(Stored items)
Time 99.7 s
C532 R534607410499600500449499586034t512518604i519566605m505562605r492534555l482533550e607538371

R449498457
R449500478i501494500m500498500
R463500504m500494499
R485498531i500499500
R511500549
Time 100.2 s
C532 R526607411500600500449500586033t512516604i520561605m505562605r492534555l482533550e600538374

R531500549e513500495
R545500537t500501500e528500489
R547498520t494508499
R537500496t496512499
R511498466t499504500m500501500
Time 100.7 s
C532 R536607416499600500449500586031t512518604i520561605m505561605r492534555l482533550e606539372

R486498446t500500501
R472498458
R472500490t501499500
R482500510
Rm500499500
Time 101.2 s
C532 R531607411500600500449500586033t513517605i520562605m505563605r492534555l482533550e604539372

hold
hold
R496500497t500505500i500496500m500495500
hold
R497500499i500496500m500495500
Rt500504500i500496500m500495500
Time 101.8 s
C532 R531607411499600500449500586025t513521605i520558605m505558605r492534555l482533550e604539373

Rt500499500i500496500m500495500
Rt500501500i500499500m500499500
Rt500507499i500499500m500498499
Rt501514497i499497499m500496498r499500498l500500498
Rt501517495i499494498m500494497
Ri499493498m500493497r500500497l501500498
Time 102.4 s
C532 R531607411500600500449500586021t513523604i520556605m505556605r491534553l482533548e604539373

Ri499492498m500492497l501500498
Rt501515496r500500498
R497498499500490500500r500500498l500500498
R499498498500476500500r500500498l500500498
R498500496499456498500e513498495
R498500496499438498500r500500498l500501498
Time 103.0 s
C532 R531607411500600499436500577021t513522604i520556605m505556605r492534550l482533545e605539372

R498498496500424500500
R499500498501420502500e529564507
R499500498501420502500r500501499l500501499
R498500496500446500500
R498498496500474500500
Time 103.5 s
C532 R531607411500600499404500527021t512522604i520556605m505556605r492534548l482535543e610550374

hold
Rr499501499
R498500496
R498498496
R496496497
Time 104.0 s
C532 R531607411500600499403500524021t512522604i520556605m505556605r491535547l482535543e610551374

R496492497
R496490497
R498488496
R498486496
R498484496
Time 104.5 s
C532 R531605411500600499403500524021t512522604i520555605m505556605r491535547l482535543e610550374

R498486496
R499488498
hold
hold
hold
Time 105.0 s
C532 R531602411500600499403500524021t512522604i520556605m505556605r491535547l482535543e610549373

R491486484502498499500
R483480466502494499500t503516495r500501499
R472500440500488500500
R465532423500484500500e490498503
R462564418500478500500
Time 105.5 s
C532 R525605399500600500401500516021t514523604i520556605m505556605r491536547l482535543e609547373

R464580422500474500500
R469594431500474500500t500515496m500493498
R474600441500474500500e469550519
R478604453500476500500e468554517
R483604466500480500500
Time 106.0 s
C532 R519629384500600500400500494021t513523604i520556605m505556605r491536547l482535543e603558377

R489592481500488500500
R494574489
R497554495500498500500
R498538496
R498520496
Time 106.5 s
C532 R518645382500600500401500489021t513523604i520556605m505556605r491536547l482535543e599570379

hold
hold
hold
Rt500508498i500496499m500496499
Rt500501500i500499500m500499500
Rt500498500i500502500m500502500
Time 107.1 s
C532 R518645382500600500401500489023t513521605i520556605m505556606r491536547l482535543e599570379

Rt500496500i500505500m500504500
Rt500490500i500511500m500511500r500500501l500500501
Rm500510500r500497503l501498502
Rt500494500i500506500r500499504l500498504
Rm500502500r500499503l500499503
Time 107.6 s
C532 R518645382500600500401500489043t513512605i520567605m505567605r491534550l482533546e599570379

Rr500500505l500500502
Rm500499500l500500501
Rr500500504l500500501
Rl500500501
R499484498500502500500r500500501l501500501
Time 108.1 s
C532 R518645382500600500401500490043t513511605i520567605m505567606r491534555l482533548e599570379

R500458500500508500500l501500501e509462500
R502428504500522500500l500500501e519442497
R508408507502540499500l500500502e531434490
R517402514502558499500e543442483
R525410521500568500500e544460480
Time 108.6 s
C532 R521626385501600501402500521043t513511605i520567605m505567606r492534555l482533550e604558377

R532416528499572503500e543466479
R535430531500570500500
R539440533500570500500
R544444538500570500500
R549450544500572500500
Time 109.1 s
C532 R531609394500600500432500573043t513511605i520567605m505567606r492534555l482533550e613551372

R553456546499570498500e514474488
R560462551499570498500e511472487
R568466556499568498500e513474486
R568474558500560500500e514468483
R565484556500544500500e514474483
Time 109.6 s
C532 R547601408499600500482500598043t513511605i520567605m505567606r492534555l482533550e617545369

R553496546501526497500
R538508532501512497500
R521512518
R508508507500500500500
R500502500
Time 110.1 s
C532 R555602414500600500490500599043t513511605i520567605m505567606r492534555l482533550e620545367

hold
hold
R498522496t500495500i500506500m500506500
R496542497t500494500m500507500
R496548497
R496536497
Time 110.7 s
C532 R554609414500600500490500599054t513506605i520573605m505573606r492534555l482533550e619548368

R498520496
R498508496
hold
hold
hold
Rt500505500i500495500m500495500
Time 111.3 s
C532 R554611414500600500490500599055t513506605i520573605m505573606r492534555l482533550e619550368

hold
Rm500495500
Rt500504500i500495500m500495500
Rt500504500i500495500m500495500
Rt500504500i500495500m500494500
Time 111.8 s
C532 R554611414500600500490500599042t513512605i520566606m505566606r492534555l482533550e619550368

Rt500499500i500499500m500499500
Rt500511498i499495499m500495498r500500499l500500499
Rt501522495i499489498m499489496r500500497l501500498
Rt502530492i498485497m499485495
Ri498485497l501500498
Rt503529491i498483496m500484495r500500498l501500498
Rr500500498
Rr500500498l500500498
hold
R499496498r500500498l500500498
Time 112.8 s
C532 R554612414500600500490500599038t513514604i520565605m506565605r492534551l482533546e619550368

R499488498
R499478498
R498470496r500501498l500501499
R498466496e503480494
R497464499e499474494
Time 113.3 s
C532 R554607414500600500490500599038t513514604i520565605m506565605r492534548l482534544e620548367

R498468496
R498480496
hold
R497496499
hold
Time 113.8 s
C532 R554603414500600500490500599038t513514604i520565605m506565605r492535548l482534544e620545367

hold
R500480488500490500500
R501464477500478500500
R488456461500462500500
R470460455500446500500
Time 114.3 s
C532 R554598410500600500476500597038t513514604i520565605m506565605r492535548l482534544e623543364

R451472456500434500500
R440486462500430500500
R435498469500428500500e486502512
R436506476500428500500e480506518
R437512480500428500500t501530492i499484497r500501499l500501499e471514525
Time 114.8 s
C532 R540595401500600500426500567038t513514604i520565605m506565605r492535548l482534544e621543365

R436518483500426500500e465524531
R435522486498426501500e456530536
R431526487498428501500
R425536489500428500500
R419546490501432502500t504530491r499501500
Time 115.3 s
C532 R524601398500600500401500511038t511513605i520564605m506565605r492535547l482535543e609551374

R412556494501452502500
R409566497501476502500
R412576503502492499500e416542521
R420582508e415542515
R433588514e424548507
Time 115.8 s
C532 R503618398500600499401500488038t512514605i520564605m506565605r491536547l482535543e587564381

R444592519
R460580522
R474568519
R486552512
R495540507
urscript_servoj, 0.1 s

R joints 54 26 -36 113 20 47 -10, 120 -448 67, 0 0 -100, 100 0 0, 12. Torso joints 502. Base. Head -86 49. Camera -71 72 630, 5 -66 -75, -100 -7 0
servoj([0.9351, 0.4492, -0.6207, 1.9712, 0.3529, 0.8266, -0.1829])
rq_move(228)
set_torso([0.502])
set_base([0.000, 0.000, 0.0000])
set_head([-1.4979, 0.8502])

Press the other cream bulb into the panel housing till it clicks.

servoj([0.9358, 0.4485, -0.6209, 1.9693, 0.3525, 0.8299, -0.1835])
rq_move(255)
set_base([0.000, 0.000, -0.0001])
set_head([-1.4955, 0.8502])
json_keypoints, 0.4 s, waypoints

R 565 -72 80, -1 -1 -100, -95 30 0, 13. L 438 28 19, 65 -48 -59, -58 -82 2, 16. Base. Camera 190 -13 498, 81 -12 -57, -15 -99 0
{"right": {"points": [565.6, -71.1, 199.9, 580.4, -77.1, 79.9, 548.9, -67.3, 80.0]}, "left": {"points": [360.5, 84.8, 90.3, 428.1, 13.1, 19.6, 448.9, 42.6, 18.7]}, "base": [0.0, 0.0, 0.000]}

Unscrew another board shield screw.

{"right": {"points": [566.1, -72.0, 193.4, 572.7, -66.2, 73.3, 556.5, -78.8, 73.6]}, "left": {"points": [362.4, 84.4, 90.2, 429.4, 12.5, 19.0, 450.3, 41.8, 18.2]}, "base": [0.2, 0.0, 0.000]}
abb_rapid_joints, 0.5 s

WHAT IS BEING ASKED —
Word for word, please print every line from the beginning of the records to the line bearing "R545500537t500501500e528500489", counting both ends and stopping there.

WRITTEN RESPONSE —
Time 99.7 s
C532 R534607410499600500449499586034t512518604i519566605m505562605r492534555l482533550e607538371

R449498457
R449500478i501494500m500498500
R463500504m500494499
R485498531i500499500
R511500549
Time 100.2 s
C532 R526607411500600500449500586033t512516604i520561605m505562605r492534555l482533550e600538374

R531500549e513500495
R545500537t500501500e528500489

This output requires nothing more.